Ireland's ability to grind out wins is a crucial takeaway from this month's Autumn Nations Series according to Bernard Jackman and Mick Kearney.

Andy Farrell's side capped off an excellent year with a 13-10 win against Australia last Saturday, their ninth victory from 11 games in the calendar year, and continuing a run of 12 home victories in a row.

And although they struggled at times to get their attacking game working, particularly against South Africa and Australia, their defense was hugely impressive, conceding a combined three tries and just 26 points across those two games.

In particular, Ireland's defence excelled last week against the Wallabies, limiting Dave Rennie's side to just 10 points, despite Australia having more than eight minutes of possession in the Irish 22.

And Jackman says defence coach Simon Easterby deserves huge credit for his he organised that side of the team.

"Simon Easterby and his section have had a very positive November," Jackman told the RTÉ Rugby podcast.

"While all the plaudits have been going to attack and lineout detail with Paul O'Connell and Mike Catt, this November has been Simon Easterby's time to shine.

"The Wallabies have got powerful athletes, footwork, they've got a very intricate attacking system that Scott Wisemantel implemented, and it's dangerous.

"We never panicked, our discipline was very strong, our tackle technique and selection was excellent, our spacing, everything about our defence was excellent.

"They had a massive focus all week on the attacking breakdown because they respected Ireland - in terms of stats they've the third most turnovers with O'Mahony and Beirne the biggest threats - and they dealt with that really well. The Aussies were wary of how dangerous Ireland were there."

Ireland defence coach Simon Easterby

And the former Grenoble and Dragons coach says it's encouraging to see that Ireland can be adaptable to grind out wins when they aren't at their best.

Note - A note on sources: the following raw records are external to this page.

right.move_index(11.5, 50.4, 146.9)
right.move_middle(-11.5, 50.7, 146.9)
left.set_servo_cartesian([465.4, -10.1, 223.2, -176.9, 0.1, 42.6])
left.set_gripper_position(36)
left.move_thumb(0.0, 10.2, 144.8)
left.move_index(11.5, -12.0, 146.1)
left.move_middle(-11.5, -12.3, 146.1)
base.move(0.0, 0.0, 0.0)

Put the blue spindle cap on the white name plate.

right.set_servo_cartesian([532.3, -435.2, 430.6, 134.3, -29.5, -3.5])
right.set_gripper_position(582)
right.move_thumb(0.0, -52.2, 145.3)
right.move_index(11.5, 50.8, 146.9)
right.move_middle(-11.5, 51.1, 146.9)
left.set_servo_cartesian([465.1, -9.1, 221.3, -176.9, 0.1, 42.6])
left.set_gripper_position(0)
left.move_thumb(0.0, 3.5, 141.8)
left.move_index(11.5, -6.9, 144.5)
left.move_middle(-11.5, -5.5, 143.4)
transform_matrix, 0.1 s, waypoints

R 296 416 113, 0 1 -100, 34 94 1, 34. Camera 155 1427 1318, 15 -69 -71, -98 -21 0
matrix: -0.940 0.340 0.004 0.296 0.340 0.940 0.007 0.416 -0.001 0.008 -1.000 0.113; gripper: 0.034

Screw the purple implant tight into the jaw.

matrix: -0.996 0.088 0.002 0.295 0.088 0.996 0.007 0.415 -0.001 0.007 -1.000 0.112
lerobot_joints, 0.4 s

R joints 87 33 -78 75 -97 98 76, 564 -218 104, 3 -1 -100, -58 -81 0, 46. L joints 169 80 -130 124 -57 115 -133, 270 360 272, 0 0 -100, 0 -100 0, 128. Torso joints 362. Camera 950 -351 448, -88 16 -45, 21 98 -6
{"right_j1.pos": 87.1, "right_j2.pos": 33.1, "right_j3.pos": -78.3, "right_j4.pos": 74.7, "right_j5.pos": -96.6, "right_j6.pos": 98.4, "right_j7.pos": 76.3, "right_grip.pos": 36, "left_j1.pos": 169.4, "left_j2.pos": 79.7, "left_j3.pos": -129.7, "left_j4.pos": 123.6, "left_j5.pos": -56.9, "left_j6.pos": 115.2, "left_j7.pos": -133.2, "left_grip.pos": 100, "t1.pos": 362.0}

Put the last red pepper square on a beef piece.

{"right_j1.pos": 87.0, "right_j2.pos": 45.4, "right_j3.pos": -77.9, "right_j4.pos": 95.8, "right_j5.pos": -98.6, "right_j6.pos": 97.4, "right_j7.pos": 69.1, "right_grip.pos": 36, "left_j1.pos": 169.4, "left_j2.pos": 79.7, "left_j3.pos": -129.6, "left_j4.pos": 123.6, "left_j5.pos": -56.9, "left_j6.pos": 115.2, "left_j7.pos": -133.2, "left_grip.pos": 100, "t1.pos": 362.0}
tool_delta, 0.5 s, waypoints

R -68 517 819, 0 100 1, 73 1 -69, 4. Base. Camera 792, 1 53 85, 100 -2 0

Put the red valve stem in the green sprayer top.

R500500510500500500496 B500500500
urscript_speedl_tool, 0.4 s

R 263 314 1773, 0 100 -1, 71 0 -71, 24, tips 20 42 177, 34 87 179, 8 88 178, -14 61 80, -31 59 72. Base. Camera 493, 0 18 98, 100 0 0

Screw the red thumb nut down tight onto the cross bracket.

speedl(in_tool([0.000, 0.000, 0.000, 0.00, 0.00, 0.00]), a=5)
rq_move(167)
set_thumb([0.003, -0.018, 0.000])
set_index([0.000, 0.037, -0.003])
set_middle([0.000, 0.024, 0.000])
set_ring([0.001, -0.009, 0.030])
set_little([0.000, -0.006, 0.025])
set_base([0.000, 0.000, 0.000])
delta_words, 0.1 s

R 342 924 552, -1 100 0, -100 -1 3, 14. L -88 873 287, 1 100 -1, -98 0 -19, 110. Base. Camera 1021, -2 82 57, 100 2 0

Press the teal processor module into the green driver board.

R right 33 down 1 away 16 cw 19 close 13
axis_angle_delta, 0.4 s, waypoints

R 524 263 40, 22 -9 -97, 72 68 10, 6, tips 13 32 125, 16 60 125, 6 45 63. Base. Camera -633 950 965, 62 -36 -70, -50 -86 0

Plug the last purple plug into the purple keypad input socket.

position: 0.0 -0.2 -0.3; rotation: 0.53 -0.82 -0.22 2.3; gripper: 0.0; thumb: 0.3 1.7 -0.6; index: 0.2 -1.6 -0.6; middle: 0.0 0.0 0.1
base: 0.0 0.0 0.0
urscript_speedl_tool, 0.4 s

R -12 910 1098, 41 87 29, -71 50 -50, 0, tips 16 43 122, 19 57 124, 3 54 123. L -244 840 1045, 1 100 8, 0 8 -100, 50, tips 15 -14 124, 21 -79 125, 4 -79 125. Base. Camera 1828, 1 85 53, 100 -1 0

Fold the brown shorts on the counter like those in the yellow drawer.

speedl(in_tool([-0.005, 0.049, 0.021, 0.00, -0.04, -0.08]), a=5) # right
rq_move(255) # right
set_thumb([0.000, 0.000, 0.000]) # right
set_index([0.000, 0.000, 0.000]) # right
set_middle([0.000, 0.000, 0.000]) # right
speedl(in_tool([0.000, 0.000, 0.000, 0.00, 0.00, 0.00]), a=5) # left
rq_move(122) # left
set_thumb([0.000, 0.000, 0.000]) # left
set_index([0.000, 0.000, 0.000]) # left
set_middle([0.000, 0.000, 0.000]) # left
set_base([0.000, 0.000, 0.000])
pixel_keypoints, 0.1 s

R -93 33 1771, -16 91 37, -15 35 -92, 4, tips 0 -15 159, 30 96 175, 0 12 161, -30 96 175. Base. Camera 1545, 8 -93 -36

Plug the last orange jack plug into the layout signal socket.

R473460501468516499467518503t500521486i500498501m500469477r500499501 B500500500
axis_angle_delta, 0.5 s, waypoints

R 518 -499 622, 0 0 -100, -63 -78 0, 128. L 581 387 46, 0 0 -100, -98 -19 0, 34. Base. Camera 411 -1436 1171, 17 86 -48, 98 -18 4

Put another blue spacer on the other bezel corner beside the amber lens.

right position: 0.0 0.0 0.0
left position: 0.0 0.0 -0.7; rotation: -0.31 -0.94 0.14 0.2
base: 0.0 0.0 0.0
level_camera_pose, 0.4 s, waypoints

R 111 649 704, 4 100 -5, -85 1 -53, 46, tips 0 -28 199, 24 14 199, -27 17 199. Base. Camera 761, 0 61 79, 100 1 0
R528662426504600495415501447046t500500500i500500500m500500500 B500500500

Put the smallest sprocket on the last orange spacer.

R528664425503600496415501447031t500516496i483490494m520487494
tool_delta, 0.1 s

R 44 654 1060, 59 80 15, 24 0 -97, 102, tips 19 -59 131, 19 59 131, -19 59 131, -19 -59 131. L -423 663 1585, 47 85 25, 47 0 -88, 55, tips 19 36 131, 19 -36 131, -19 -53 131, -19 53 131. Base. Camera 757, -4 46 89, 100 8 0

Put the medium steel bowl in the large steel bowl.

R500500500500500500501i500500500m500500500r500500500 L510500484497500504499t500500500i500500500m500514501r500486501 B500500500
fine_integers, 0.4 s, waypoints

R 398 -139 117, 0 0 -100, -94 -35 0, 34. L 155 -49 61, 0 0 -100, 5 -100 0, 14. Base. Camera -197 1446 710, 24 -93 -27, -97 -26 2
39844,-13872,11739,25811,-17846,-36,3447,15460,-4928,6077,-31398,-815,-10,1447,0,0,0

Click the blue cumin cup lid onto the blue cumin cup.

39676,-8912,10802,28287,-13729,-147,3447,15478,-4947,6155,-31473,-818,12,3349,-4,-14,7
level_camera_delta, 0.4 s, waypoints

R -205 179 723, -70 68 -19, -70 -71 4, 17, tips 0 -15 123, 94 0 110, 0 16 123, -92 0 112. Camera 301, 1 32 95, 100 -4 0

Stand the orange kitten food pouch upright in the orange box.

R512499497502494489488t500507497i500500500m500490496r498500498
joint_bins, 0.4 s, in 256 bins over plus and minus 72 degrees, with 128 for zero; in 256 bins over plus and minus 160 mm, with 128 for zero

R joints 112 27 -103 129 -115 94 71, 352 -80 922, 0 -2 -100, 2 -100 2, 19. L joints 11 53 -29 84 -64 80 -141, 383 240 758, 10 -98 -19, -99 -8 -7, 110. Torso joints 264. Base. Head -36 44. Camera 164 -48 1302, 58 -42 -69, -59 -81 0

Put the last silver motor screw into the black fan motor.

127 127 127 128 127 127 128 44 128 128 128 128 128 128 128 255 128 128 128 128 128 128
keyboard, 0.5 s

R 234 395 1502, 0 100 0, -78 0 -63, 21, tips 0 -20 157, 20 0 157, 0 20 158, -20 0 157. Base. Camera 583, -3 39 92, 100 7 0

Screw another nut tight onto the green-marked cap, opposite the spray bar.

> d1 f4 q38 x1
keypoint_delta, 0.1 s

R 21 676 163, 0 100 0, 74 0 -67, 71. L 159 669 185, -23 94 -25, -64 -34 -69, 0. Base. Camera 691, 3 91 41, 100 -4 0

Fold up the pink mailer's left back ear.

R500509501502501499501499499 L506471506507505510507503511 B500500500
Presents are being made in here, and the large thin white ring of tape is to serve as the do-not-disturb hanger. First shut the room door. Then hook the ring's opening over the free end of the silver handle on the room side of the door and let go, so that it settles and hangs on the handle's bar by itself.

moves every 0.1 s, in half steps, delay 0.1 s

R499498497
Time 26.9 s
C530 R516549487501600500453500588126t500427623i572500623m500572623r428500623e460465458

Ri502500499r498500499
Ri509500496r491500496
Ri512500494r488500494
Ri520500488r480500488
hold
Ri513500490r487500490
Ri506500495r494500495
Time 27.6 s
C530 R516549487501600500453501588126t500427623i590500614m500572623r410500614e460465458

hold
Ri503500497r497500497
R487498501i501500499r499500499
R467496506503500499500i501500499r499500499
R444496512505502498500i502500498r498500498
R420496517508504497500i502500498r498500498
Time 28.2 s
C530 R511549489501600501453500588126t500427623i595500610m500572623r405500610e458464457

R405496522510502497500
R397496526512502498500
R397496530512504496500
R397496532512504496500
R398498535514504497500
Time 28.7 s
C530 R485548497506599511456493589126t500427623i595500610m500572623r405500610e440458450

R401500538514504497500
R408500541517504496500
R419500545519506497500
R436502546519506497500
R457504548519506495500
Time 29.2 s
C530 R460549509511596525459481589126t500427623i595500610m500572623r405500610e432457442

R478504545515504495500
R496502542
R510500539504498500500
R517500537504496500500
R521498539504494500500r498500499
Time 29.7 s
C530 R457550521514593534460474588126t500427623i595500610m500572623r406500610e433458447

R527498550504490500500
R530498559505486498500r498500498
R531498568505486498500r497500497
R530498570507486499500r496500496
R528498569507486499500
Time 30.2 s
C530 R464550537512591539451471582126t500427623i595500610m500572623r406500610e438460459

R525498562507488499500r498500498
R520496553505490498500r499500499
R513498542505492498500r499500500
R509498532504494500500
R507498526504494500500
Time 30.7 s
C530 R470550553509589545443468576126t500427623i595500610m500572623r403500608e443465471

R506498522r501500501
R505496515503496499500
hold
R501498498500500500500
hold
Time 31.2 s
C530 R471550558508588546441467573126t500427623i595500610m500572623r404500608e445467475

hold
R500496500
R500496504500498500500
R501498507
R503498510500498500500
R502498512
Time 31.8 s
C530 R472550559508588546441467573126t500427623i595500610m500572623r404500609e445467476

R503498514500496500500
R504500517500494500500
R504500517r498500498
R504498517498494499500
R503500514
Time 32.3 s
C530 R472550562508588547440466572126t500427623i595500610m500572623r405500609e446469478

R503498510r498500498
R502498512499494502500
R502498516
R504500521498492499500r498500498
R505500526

"It gives us massive confidence because we need to be able to win in different ways.

"If we don't have a hugely dominant scrum or maul, and they can stop our attack, we need to defend, and I think the lads will have got massive faith in that and assurance that we can stop teams when we lose the possession battle."

Both the Wallabies and Springboks frustrated Ireland's attacking game, slowing down their possession at the ruck, and limiting their ability to get the ball to the edge of the defensive rush.

And while Ireland created far fewer clearcut tryscoring opportunities in those games, Kearney says it's encouraging to see how efficient they were when they did get into a scoring position.

"I thought they were incredibly clinical," the former Leinster, Connacht and Ulster lock said.

"A lot of the work they were doing into the seam in the lineout, they had done their homework, like bringing Doris into the seam, having Dan Sheehan coming into that space at the back of the lineout.

"When a team is going as heavy at the breakdown defensively, as Australia and South Africa were, it makes it an unbelievably difficult game. Getting out of your flow in key positions, it can completely stifle attack.

"Trying to get that momentum again is very, very difficult. You need a big carry from someone, someone to get a half-yard through the defensive line, but if you're playing against big bodies it's a very tough thing to do.

"When Ireland got into the redzone in those games, they converted, and they's a really positive sign going forward. They need to execute getting into those areas."